Once, while coaching in Orlando and wooing free agent Grant Hill of the Detroit Pistons, Rivers whispered up at Hill during a stop in play: "Eighty degrees and no state income tax." That's how it works in the 21st-century NBA. The greatest obstacle to Rivers's success here may well be Boston's status as one of the modern NBA's museum pieces. Even older players -- like Los Angeles Lakers forward Karl Malone, whom Ainge and the Celtics courted as a free agent last spring -- are more likely to look at the Celtics as part of the league's past than of its future. Every losing season that the team posts both reinforces that opinion and summons up social and cultural factors that have less to do with the Celtics than with the city in which they play.
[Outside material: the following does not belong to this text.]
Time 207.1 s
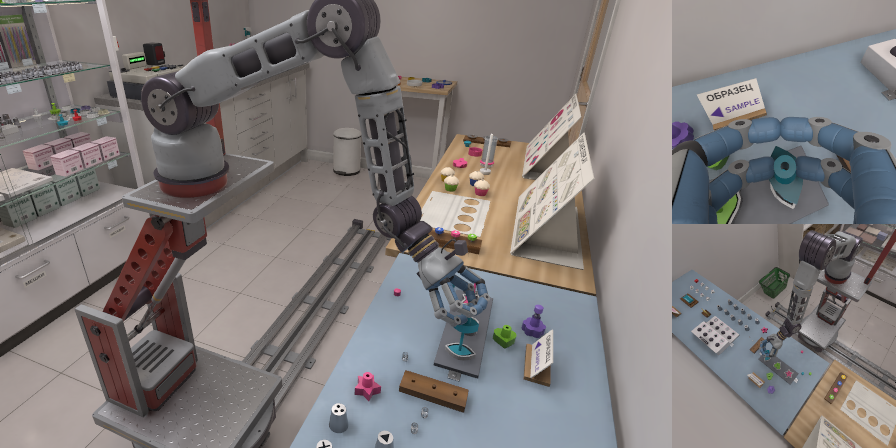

Just a year ago, the then-coach of the New Jersey Nets, Byron Scott, said Boston still had not been able to shed its reputation as a racist town. (Scott would later back off his comments.) "A lot of black players feel that way," Scott said. "We did in the '80s. And I know in the '80s, at least some of their black players still couldn't go to certain places. And that was their own players. Some cities or organizations or whatever you want to say haven't caught up to the year 2000 yet."
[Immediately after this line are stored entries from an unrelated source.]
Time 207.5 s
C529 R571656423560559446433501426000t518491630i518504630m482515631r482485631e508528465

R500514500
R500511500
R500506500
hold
The history of the Celtics is a tangle of paradoxes. In the 1950s and 1960s, when the team won 11 NBA championships in 13 years, they were largely an afterthought, regularly performing to a half-filled Boston Garden and outdrawn by the pathetic Boston Bruins in that same building. They were slightly less of one during the Dave Cowens era in the 1970s. However, in the 1980s, behind Larry Bird and Kevin McHale, they were the prestige attraction, much in the same way that the New England Patriots are now.
But even that success brought its own conundrum. Because of its reliance on white stars -- even though two of them were among the 15 greatest players in NBA history - and because of the historically bad image that Boston maintained among African-American athletes dating back to Jackie Robinson, the Celtics of the 1980s became derided as the country's great white hope among those young black players who are only now starting to show up in the NBA. In fact, the record contradicts this impression. For example, Rivers is the fifth African-American head coach the Celtics have had, a record not likely to be matched by any of the city's other professional franchises any time during what is admittedly still a new century.
"I know the image," Rivers says. "I heard about it when I played. But I think it may have dissipated a little. With Paul, and with Antoine Walker when he was there. Even Reggie Lewis was getting to dispel that notion when he passed. You can be a star in Boston. Reggie would have been a star in Boston." Rivers even heard the talk himself, when he came into the league with Atlanta.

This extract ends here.